Two days before the trial of the instant case, counsel for defendant, with leave of the court, withdrew defendant's plea of not guilty and moved to quash the indictment on the ground "that the facts charged in the indictment do not constitute the crime of false swearing as defined in title 2:157-4 and 157-8 in that there are no contradictory statements set forth in the indictment within the meaning of the statute."

At the trial no proof was offered by or for the defendant. His counsel conceded that the "statements" (in form of questions and answers) set down in the indictment were "an accurate transcript" of the stenographer's report as to what defendant had sworn to in both judicial proceedings. The defense, as indicated by counsel's opening, was that the statements made by the defendant "were not willfully false."

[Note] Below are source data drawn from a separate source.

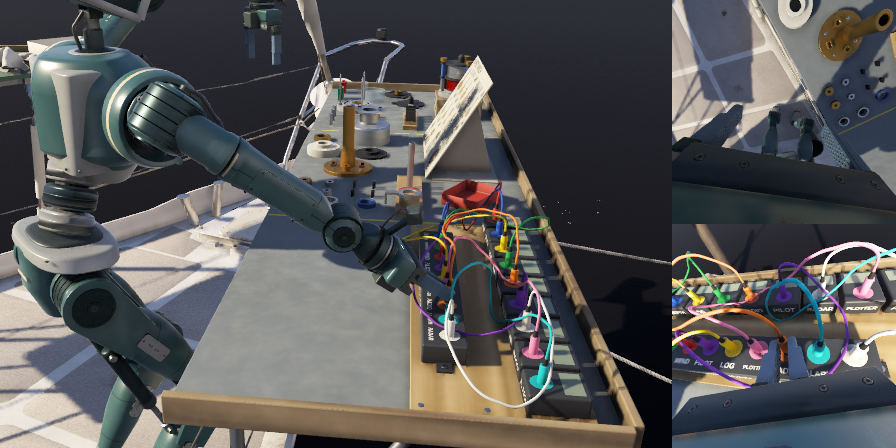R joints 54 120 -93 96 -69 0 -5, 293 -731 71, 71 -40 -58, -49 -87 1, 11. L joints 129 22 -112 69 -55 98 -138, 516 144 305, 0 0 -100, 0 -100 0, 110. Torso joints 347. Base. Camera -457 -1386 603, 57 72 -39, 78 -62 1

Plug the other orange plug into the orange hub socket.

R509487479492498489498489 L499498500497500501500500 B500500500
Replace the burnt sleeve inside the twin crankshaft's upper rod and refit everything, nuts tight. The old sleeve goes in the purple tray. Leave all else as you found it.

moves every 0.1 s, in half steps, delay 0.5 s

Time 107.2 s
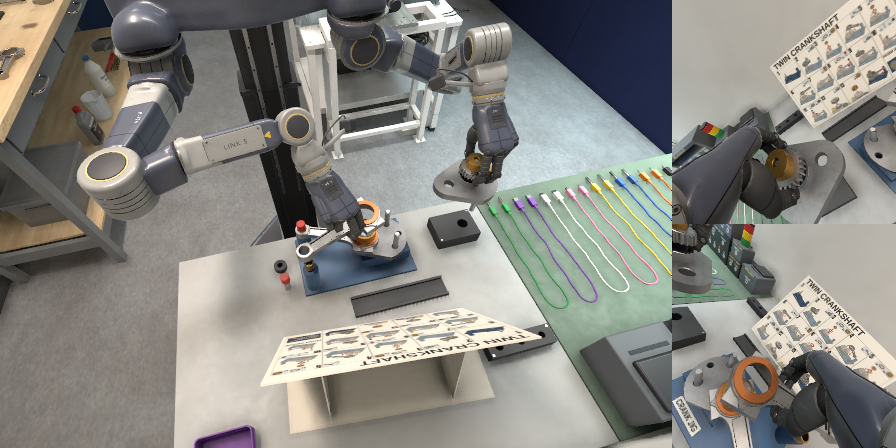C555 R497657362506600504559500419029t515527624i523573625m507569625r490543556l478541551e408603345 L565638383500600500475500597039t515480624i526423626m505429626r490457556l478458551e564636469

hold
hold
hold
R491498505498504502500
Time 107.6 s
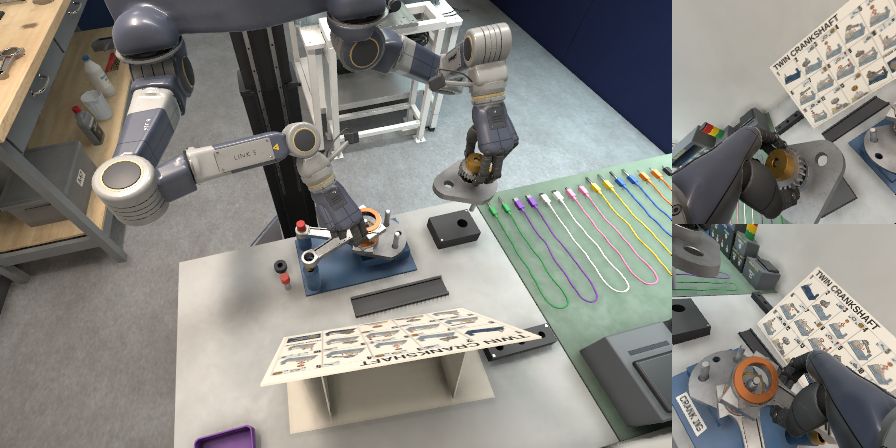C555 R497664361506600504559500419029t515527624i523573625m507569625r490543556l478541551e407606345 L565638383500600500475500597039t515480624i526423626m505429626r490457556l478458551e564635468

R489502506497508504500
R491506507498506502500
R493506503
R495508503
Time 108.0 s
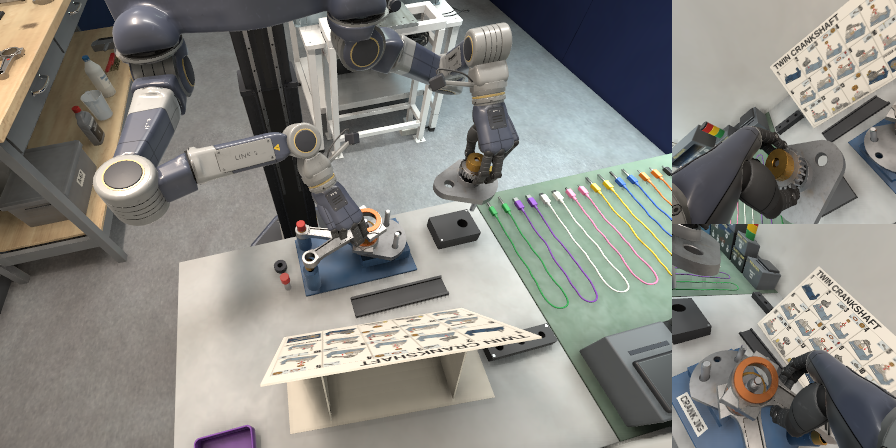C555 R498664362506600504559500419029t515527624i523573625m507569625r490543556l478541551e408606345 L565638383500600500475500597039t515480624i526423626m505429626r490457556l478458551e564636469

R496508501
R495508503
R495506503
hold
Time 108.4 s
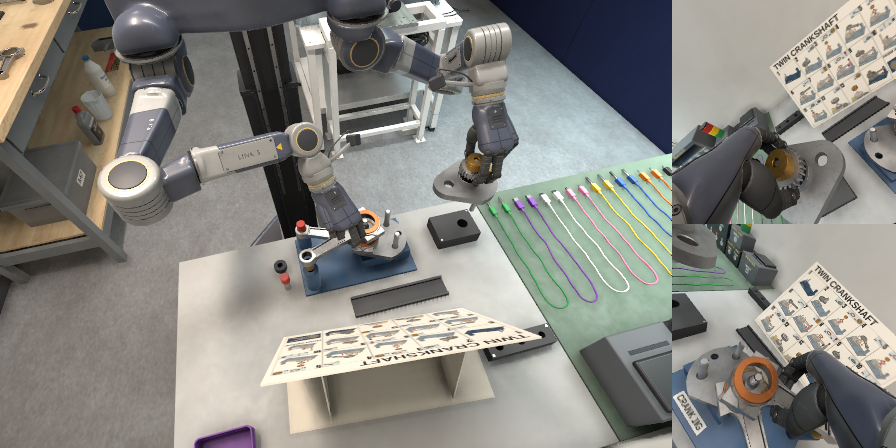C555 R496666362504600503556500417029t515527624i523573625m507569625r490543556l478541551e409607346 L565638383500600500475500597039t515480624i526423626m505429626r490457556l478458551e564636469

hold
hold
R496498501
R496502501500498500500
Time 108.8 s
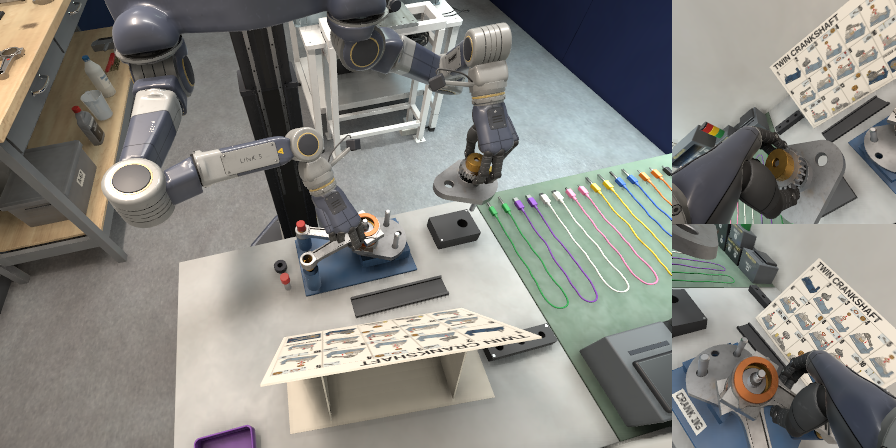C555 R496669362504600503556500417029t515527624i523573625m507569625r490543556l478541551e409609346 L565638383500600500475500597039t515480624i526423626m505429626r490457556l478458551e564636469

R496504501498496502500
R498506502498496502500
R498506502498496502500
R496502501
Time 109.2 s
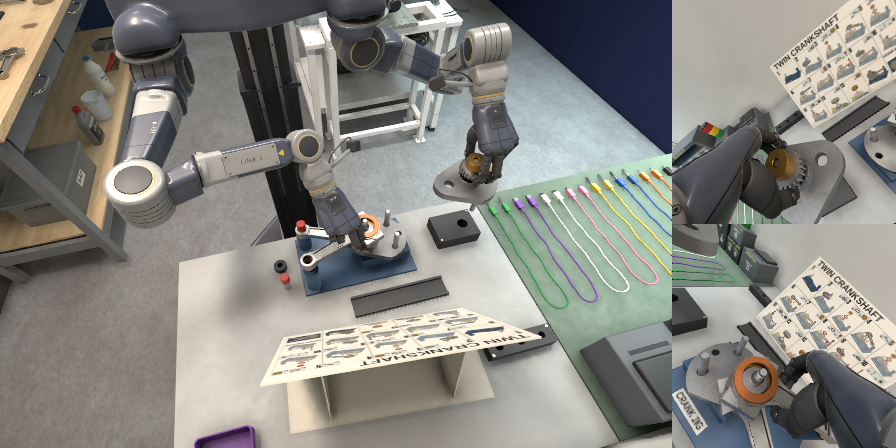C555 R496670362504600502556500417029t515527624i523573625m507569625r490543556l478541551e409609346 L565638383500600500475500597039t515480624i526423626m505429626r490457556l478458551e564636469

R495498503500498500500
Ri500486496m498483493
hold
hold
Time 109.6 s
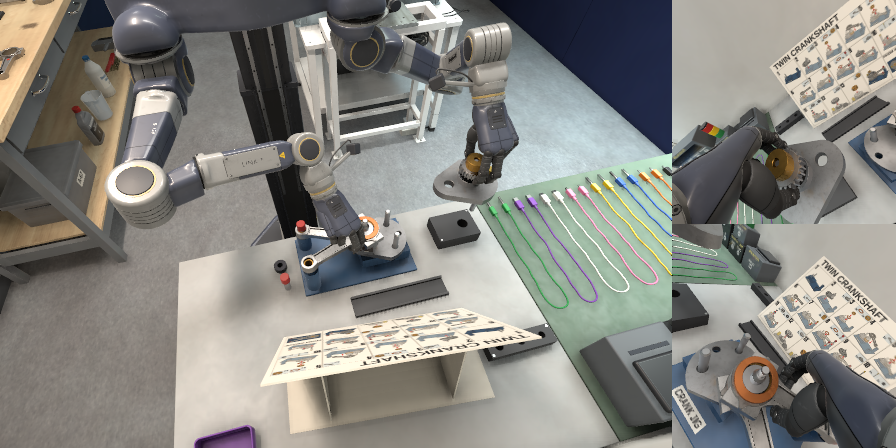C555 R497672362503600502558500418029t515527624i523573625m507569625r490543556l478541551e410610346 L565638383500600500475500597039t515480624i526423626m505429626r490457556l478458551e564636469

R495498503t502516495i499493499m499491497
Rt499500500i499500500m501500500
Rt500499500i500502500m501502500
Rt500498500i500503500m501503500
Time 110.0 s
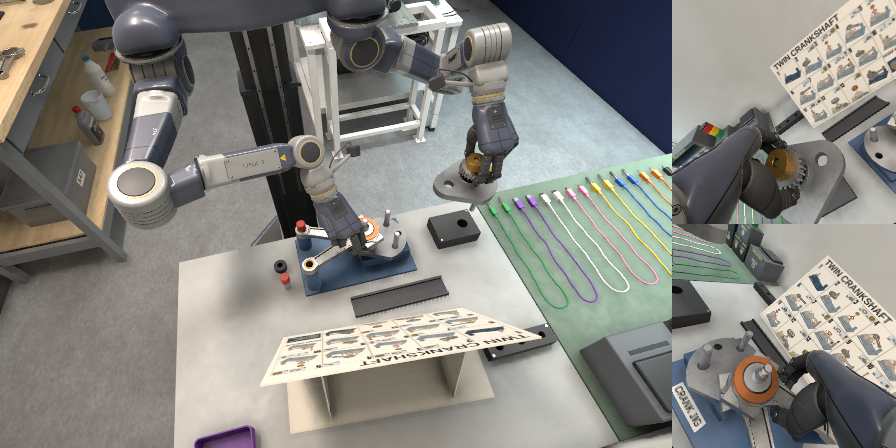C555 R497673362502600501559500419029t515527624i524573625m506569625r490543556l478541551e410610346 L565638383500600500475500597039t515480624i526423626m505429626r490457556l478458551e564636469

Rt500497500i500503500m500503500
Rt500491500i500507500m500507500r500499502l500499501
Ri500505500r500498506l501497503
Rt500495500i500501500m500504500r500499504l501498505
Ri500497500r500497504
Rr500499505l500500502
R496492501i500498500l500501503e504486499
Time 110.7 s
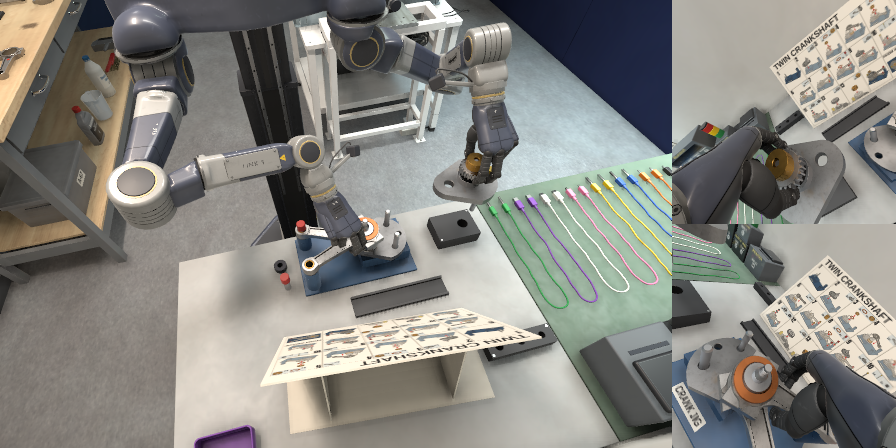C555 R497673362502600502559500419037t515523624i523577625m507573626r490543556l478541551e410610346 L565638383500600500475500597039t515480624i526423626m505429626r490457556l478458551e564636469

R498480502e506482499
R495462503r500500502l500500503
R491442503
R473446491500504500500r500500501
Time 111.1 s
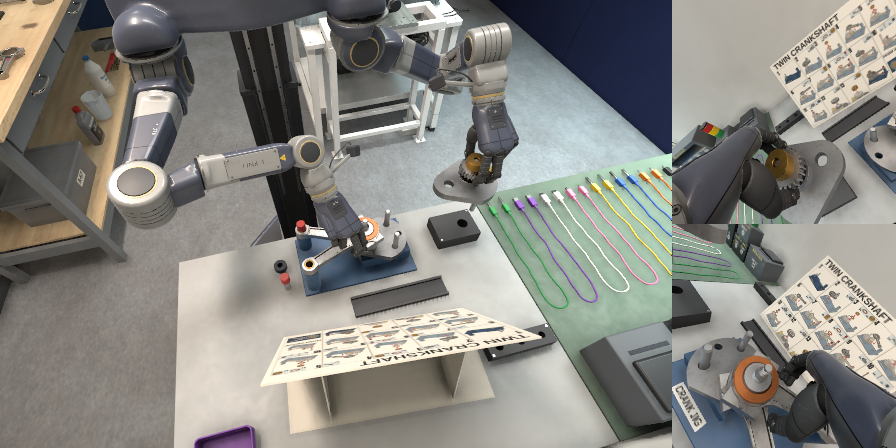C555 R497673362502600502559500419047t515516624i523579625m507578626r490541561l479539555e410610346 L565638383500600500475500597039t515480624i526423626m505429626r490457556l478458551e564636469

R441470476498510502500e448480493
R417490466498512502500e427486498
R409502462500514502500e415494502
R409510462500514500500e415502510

The stenographer who took and transcribed the testimony of defendant at both proceedings, read into the record of this case, with consent of counsel for the respective parties, the questions and answers incorporated in the indictment. That defendant testified under oath and that the proceedings were judicial were also conceded for defendant. On the record so made the trial judge submitted the case to the jury.

Defendant sets down seven assignments of error and the same number of specifications of causes for reversal. Both are identical in content.

The first is that the court erred in refusing to quash the indictment, the next five charge error in remarks by the trial judge in his charge to the jury, and the last charges error in refusing a request to charge.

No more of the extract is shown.